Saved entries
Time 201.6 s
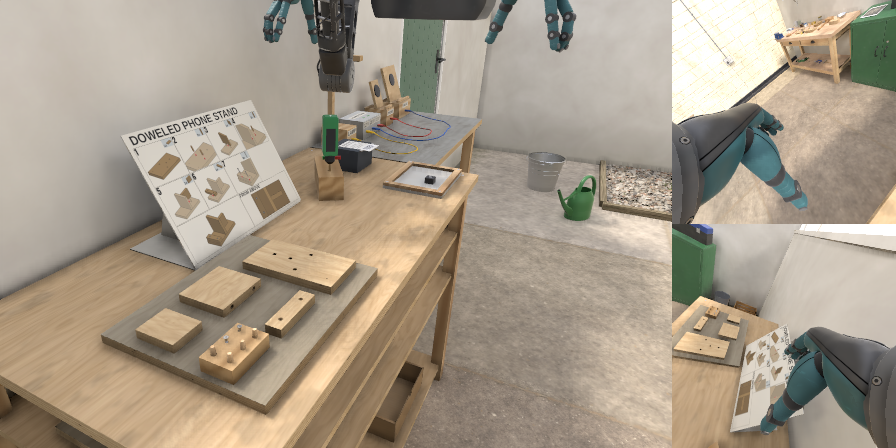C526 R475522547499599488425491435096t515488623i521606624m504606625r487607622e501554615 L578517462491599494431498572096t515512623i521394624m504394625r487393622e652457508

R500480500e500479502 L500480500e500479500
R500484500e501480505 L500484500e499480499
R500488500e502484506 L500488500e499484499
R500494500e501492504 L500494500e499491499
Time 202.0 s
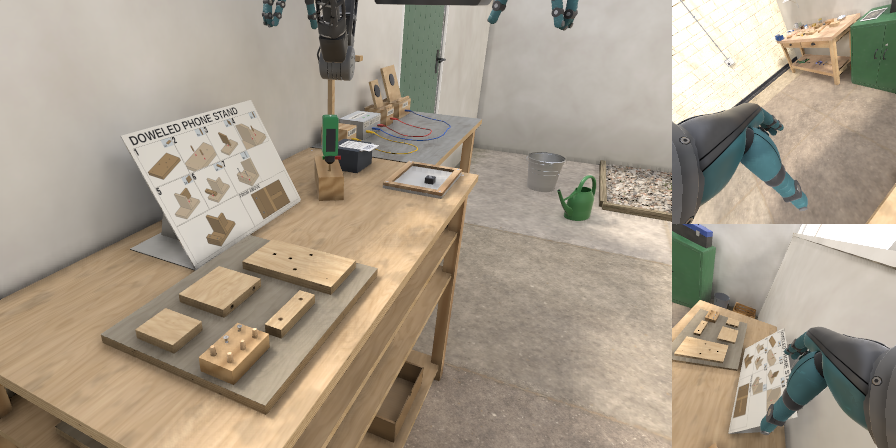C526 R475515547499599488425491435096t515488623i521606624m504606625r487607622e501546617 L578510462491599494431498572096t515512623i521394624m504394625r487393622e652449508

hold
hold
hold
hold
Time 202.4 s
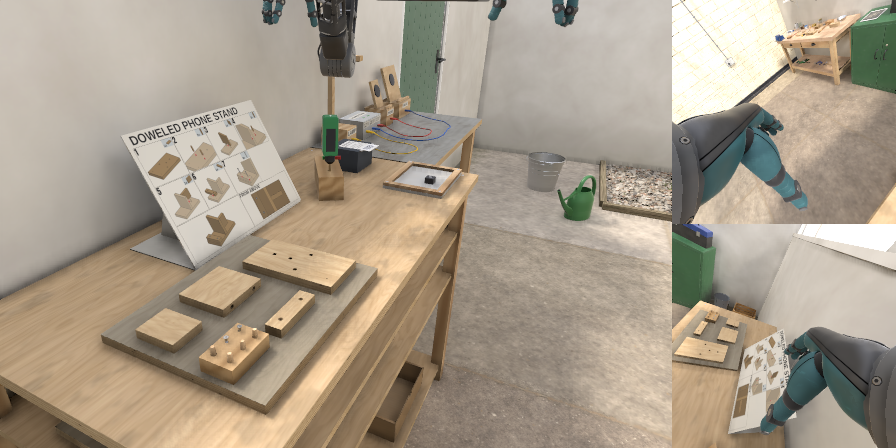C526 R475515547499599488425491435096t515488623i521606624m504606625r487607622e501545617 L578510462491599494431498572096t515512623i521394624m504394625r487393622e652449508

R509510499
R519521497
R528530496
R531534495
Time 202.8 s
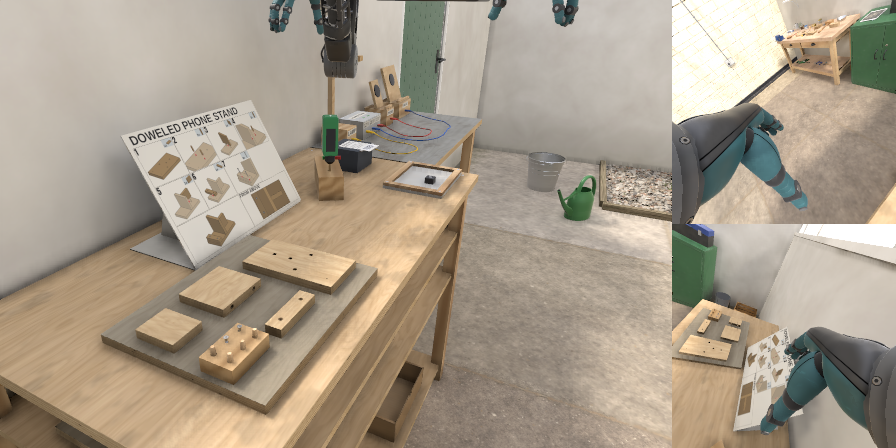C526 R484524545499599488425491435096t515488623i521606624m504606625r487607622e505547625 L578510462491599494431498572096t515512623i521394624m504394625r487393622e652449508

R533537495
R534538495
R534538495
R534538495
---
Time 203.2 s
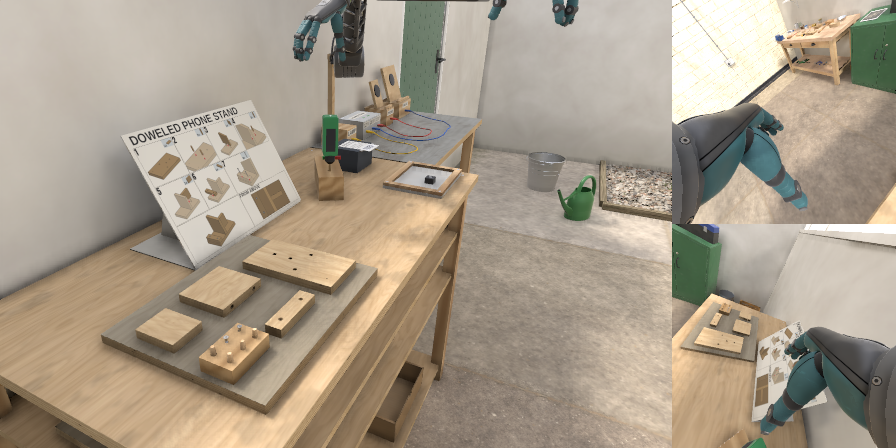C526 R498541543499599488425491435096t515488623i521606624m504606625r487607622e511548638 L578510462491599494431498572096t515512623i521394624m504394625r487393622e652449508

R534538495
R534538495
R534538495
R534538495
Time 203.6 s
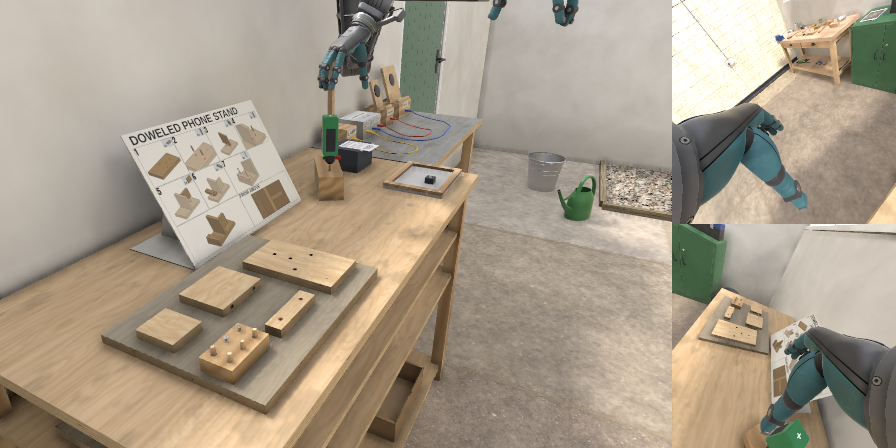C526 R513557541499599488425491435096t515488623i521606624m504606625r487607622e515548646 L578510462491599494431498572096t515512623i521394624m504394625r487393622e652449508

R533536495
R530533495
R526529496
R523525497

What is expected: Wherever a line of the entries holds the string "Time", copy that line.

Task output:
Time 201.6 s
Time 202.0 s
Time 202.4 s
Time 202.8 s
Time 203.2 s
Time 203.6 s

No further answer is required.